Authors: Joana Batista, Inês Almeida, Carlos Smaniotto Costa, Marluci Menezes
Public space is here conceptualised following UN-Habitat (2015, 15) as “all places publicly owned or of public use, accessible and enjoyable by all for free and without profit motive”. Among them are streets, squares, plazas, marketplaces, parks, green spaces, greenways, community gardens, playgrounds, waterfronts, urban forests and agricultural used land. C3Places research focus only on urban public open spaces.
Public spaces have been idealised as democratic domains, places of inclusiveness where is possible to be among friends and strangers, encounter differences and engage in planned or serendipitous interactions (Innerarity, 2006).
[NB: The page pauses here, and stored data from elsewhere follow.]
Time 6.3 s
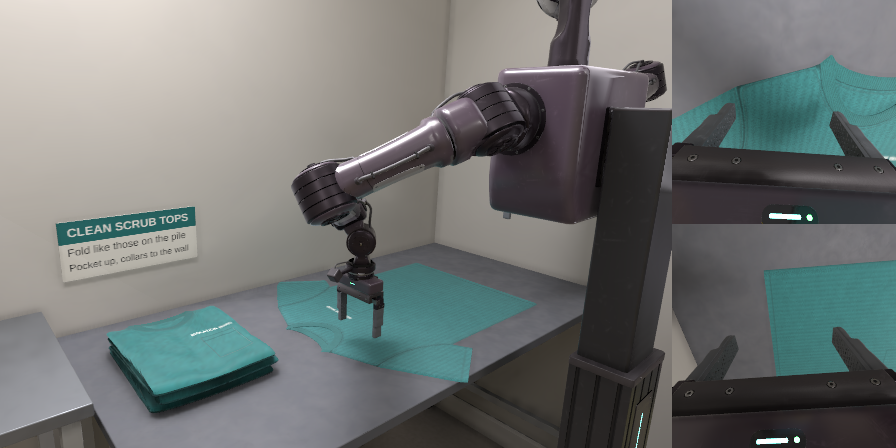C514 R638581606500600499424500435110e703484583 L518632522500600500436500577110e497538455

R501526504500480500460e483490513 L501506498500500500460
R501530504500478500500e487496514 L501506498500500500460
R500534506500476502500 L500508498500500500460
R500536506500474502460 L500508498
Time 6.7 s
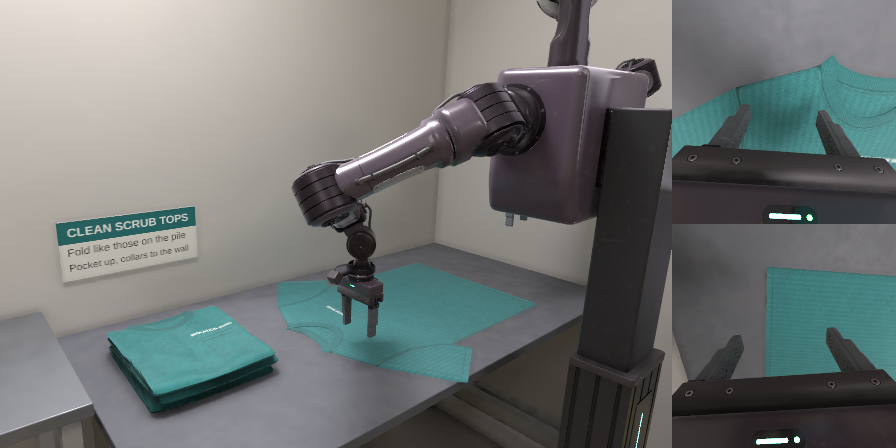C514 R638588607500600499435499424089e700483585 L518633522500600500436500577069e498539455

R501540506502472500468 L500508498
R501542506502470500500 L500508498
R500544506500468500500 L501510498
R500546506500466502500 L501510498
Central to a city well-being, public spaces contribute to the quality of urban life, fostering social, cultural and economic capital (UN-Habitat, 2016). A vast body of literature focus on their social function (Figure 1), as providers of the place for peoples’ interaction with other people (Carmona, Heath, Tiesdell, & Oc, 2003; Gehl, 1987; Innerarity, 2006; Jacobs, 1961; Lefebvre, 1991; Sennett, 1977) and with their environment (Smaniotto & Menezes, 2016). Public spaces act as stage for the enactment of citizenship, to practice publicness, and as such they play a key role within the complex social infrastructure (Smaniotto Costa & Menezes, 2016). Societies’ differences and similarities are put on display in public spaces, allowing distinct groups to claim their right to appropriate particular places and manifest their sense of belonging to society (Innerarity, 2006; Mitchell, 1995). Public spaces enable symbolic identification (Carmona et al., 2003), they are the places where social and cultural identities and the individuals’ role in their community are negotiated, and this may foster the context for mutual understanding and respect, enabling the development of social bonds. Yet, historically, public space was also the site where power structures manifested themselves and dominant social and moral orders were produced, imposed and perpetuated (Sennett, 1977).
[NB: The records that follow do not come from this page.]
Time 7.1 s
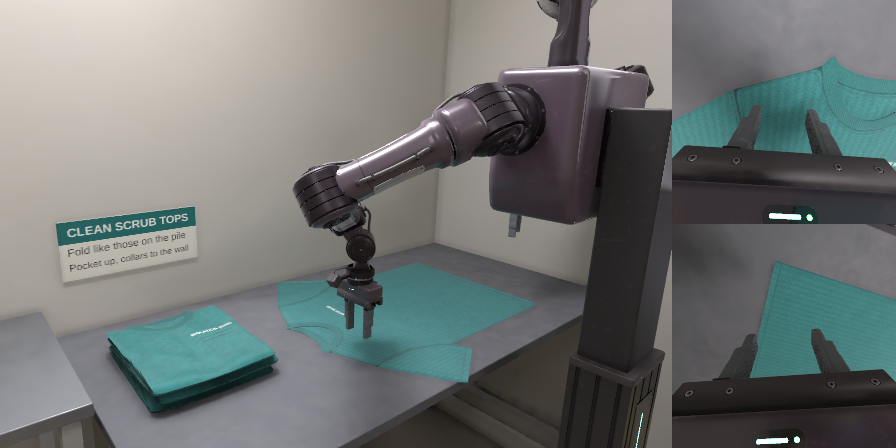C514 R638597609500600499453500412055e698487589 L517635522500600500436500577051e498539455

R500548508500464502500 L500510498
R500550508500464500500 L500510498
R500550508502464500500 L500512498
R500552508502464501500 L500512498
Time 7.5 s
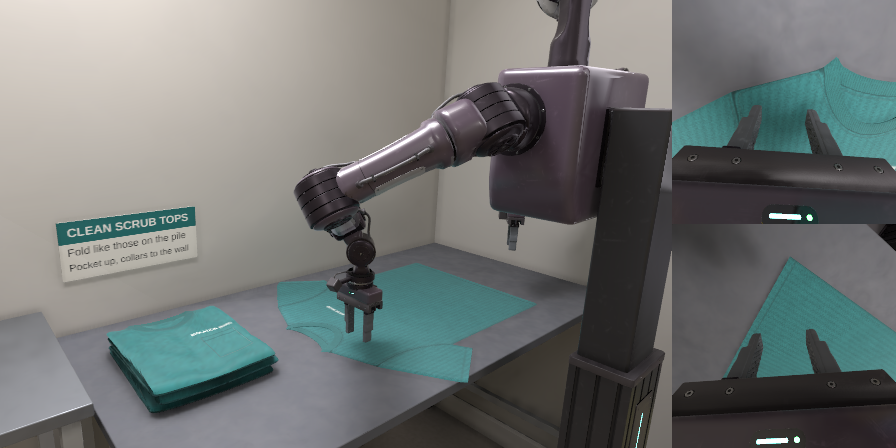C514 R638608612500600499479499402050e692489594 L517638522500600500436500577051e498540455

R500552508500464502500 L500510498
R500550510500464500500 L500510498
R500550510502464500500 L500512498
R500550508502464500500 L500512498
Moreover, those public spaces covered by plants and with soft surfaces (Figure 2) offer further environmental benefits as they improve the urban environmental quality (such as air purification, water storage, CO2 sequestration) and provide space for leisure and recreational activities (Smaniotto Costa, Suklje Erjavec, & Mathey, 2008).
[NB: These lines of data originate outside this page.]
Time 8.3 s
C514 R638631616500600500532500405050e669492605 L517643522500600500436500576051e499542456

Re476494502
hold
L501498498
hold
They offer also further benefits for public mental health (Muñoz, 2009) and for decreasing in contemporary health problems as obesity and sedentarism (Godbey, 2009). Jacobs (1961) and Gehl (1987) drew attention to the importance of putting people at the centre of public space, analysing how people appropriate specific places, what are their spatial practises and needs towards creating better and more inviting public spaces.
C3Places following those premisses is analysing how specific users – teenagers or elderly – appropriate urban public open spaces and how they can be better configurated to respond to different needs. In Lisbon, observations seem to indicate that urban public spaces of transit, as streets (Figure 3), are used mainly for matters of convenience and proximity to primary spaces of daily significance as the home and the school (TBA).